Abstract
Purpose
Segmental bioimpedance analysis (BIA) can identify fluid volume changes in the arms of patients on hemodialysis (HD) after vascular access surgery. We investigated whether the difference in fluid volumes between the arms of the patients using segmental BIA is associated with vascular access outcome.
Methods
Body composition measurements were taken for 127 patients on HD with segmental, multi-frequency BIA equipment (InBody 1.0, Biospace Co. Ltd, Seoul, Korea). The difference in fluid volume between the arms of the patients was calculated from the fluid volume of the arm with the vascular access minus that of the other. The primary outcome was the loss of vascular access patency within 3 months of BIA measurement.
Results
The median absolute and relative inter-arm fluid volume differences were 150 ml [interquartile range (IQR) 90–250 ml] and 9.6% (IQR 4.9–14.4%), respectively. Within 3 months of BIA measurement, 38 patients (30.0%) experienced vascular access failure.
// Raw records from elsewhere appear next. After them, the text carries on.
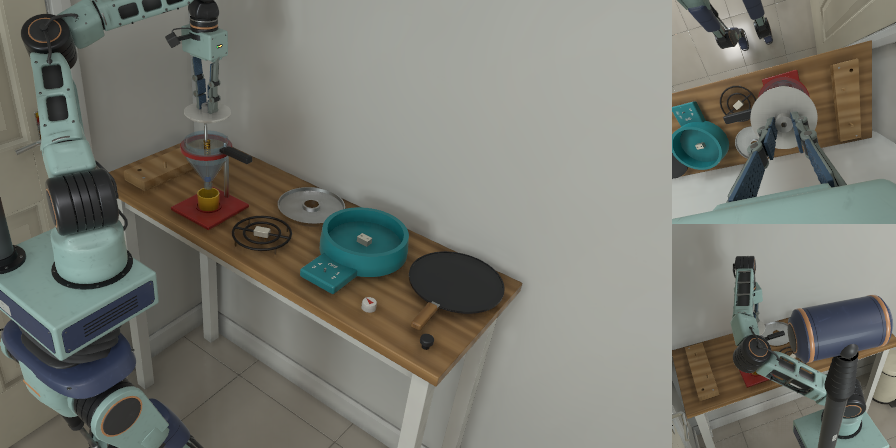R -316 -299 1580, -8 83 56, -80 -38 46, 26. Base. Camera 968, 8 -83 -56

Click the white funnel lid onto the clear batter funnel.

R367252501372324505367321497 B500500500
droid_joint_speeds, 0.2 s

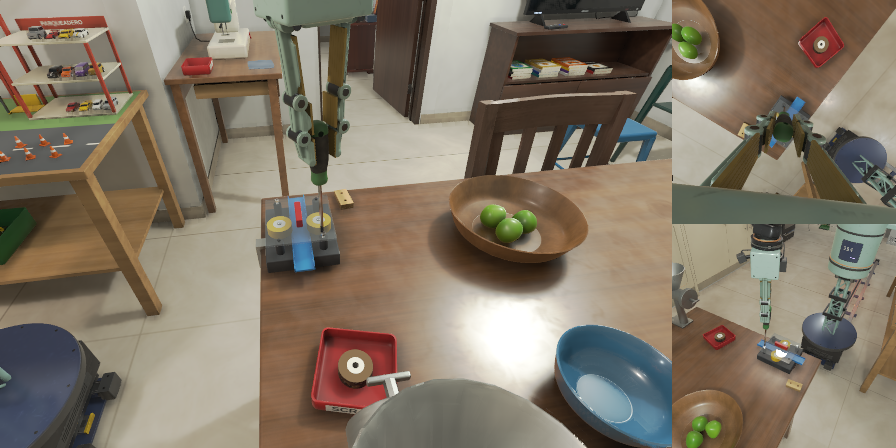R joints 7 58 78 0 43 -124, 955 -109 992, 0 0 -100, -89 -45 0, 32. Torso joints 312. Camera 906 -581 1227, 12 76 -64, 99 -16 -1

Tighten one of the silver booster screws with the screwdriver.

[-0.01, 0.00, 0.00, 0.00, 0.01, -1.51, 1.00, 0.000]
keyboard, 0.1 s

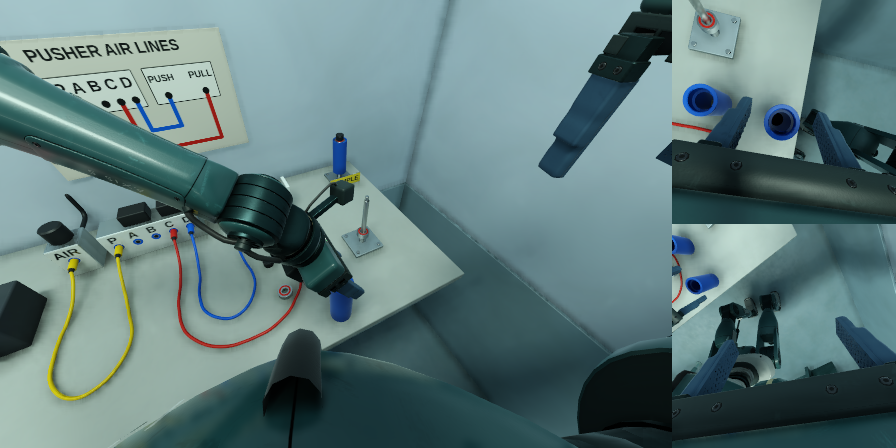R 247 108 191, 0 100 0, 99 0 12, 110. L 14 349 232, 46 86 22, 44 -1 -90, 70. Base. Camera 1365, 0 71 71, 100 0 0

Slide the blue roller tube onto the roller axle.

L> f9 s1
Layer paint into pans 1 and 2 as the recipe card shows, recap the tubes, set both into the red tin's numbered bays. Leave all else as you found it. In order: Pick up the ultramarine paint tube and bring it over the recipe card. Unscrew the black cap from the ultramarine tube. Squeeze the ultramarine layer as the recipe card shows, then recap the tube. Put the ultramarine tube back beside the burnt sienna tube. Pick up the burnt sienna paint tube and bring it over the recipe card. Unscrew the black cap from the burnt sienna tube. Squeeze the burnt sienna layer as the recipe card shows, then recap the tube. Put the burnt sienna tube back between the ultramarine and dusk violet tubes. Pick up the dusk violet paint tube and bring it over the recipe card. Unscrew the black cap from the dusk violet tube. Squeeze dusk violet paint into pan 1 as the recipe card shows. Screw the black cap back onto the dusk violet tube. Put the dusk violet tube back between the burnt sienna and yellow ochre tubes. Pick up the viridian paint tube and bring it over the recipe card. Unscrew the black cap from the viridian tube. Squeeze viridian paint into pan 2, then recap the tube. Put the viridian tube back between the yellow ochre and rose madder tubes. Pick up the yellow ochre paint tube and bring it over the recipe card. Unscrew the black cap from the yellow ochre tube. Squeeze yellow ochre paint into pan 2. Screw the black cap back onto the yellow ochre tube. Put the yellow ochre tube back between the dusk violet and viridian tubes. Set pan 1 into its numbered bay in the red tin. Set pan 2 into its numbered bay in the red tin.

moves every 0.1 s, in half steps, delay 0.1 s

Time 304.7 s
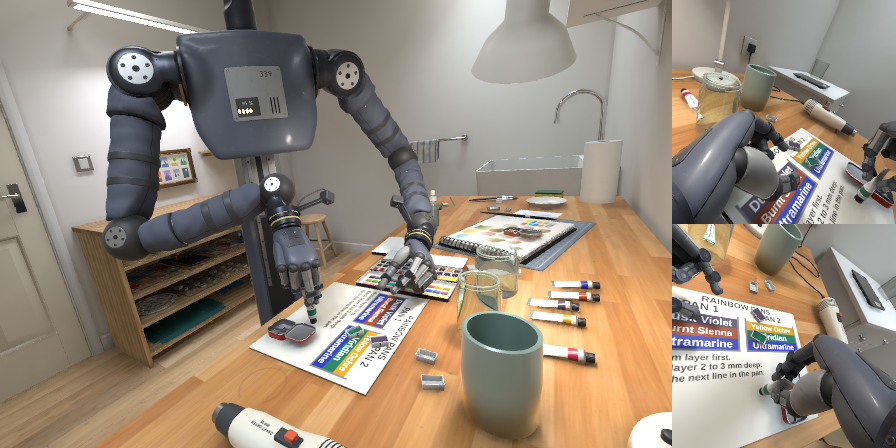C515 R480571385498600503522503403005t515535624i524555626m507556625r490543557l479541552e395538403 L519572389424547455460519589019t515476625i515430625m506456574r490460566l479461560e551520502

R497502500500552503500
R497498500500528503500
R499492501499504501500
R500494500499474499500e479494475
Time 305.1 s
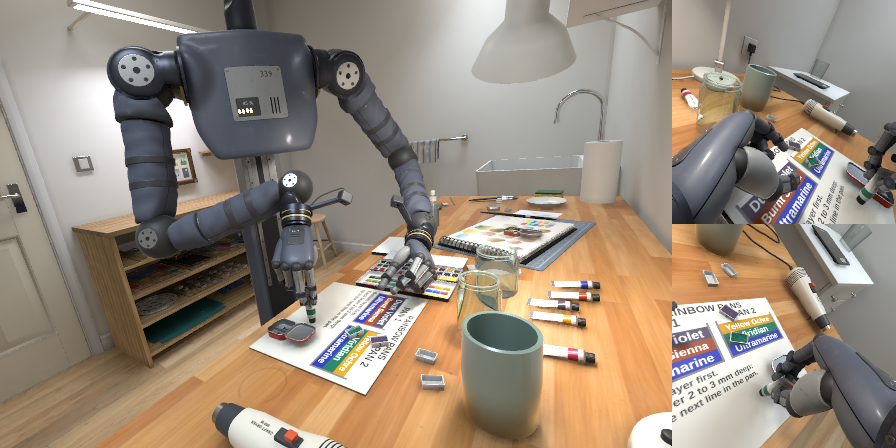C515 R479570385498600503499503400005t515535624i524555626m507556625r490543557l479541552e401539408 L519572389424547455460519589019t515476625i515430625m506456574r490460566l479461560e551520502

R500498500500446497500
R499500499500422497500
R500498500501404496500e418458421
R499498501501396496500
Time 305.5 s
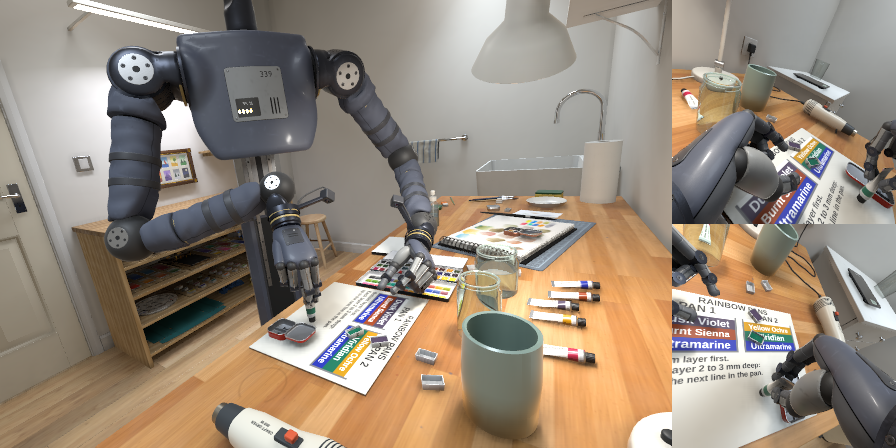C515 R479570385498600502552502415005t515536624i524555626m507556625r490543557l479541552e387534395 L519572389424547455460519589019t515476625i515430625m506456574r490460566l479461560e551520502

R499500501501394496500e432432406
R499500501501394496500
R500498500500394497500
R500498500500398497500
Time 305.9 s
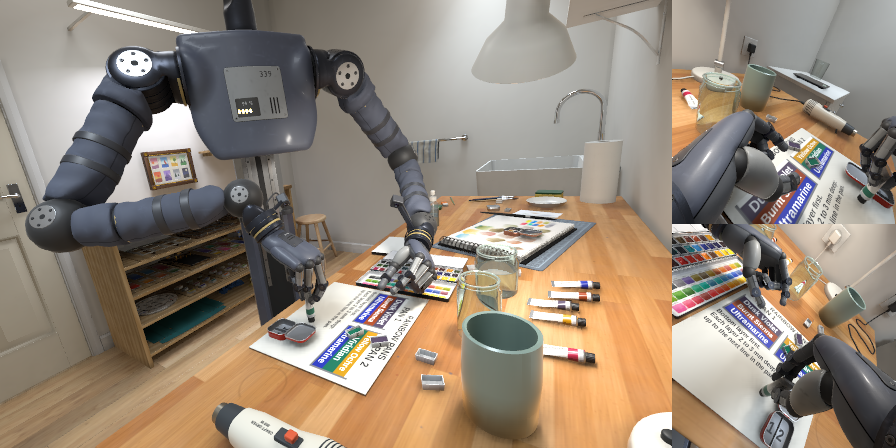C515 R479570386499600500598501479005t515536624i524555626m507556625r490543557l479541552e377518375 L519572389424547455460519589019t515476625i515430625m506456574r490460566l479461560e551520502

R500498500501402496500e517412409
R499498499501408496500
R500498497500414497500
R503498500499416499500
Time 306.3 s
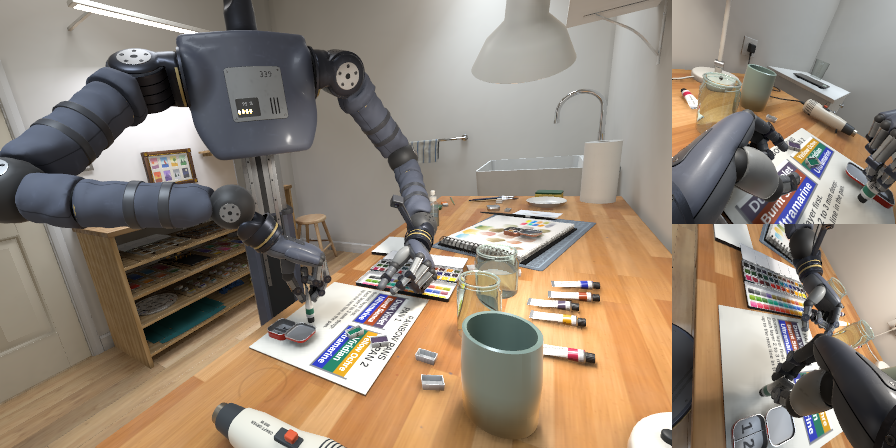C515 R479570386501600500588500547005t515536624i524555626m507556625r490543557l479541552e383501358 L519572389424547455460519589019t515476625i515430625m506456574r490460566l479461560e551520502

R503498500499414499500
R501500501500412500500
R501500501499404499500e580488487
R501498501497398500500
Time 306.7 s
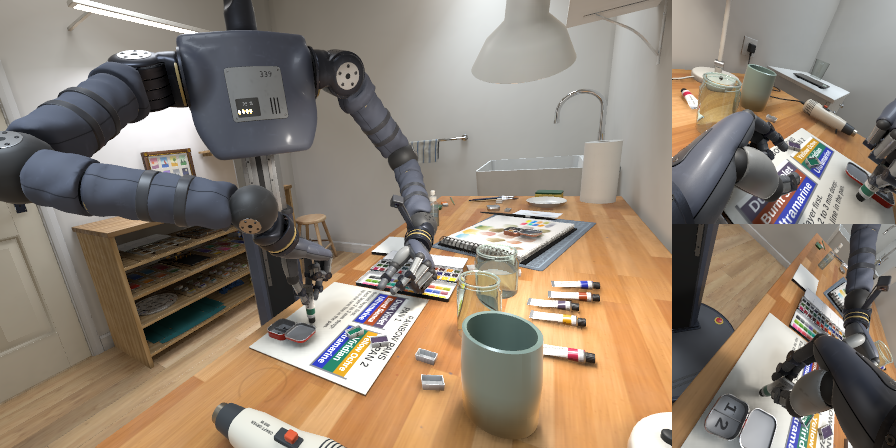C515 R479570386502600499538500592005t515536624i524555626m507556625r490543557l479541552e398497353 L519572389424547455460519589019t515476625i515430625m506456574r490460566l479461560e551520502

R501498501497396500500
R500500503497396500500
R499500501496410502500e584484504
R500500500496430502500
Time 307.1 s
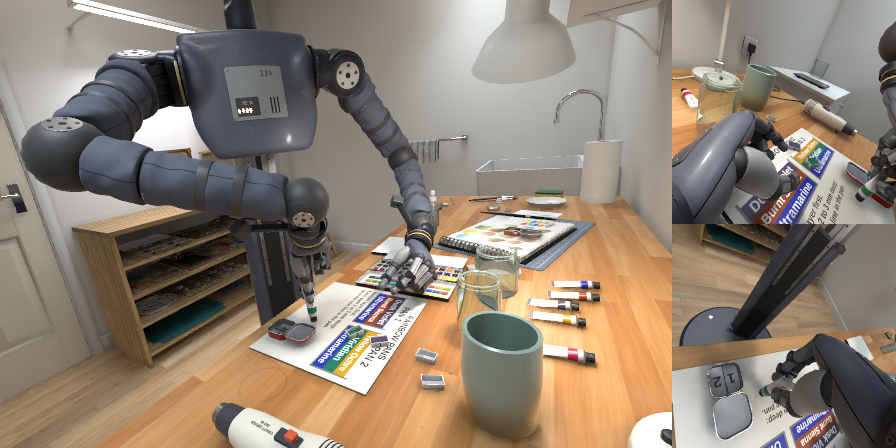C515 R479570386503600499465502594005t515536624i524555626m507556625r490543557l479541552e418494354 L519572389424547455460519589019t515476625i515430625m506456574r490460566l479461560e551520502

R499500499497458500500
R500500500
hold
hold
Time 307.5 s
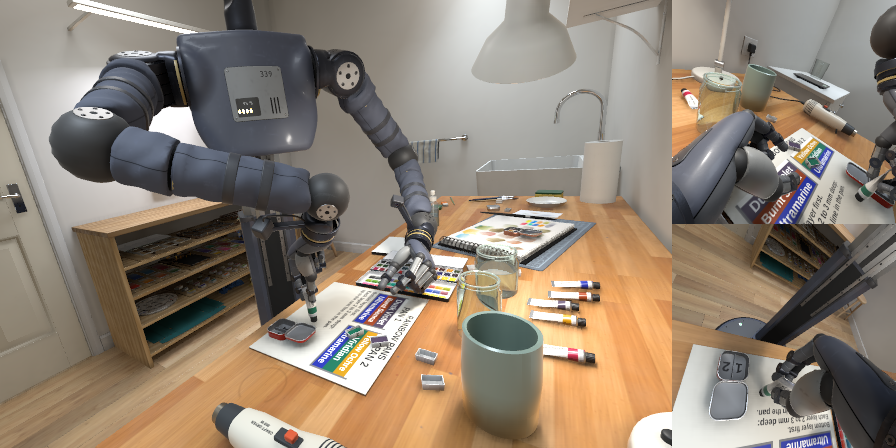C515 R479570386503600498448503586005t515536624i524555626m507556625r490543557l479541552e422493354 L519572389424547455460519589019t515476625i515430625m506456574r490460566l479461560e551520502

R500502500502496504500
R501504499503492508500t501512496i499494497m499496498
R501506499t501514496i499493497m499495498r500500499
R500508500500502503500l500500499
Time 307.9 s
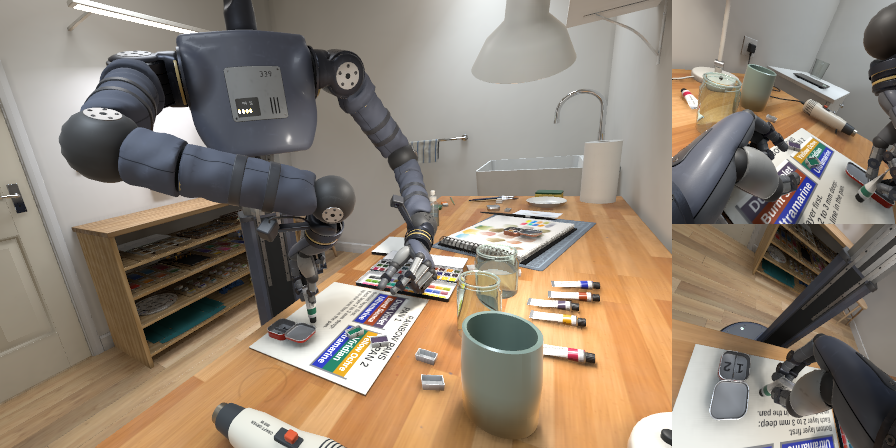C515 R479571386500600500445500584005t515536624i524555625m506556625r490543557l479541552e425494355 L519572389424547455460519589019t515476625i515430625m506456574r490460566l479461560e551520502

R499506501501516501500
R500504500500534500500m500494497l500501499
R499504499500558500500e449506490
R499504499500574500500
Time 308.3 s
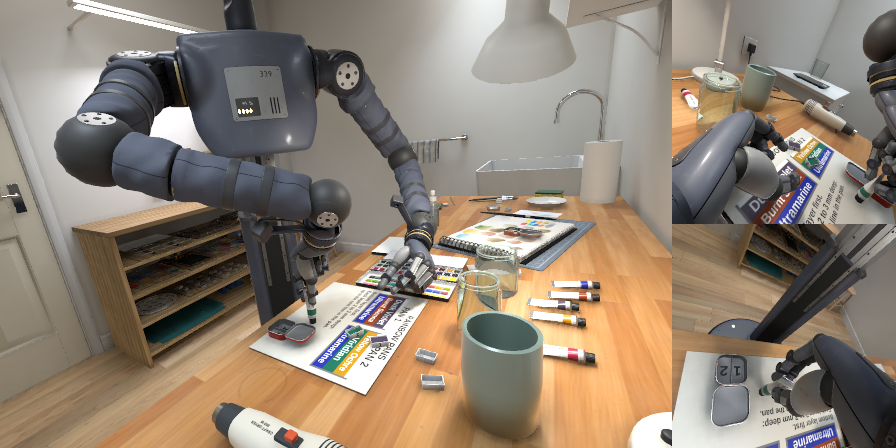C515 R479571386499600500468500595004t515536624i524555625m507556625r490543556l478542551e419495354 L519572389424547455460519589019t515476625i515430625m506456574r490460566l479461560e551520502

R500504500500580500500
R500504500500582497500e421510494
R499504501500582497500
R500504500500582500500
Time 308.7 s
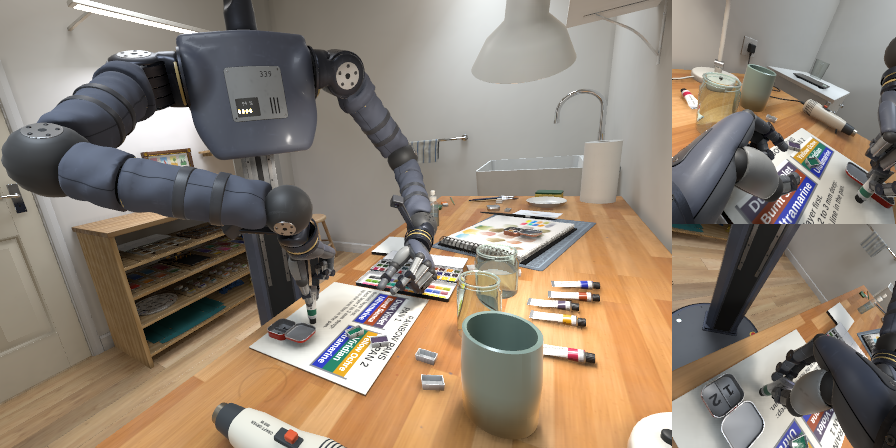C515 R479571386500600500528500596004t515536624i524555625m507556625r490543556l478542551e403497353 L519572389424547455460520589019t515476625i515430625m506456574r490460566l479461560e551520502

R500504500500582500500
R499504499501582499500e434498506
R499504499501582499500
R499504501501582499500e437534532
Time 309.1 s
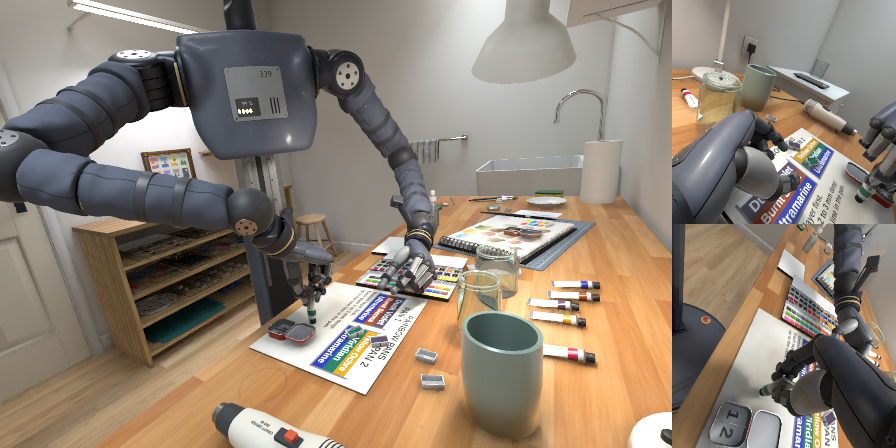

When the patients were divided into three groups based on the tertiles of relative inter-arm fluid volume differences (lowest tertile: < 6.8%; middle tertile: 6.8–12.7%; highest tertile: > 12.7%), greater difference in relative inter-arm fluid volume differences was associated with higher vascular access failure rates (14 vs. 28 vs. 48%, p value for trend across tertiles = 0.003).
Conclusions
We conclude that segmental BIA may be used as a tool that can predict vascular access failure in patients on HD by calculating the relative difference in fluid volume between the arms of the patients with and without vascular access.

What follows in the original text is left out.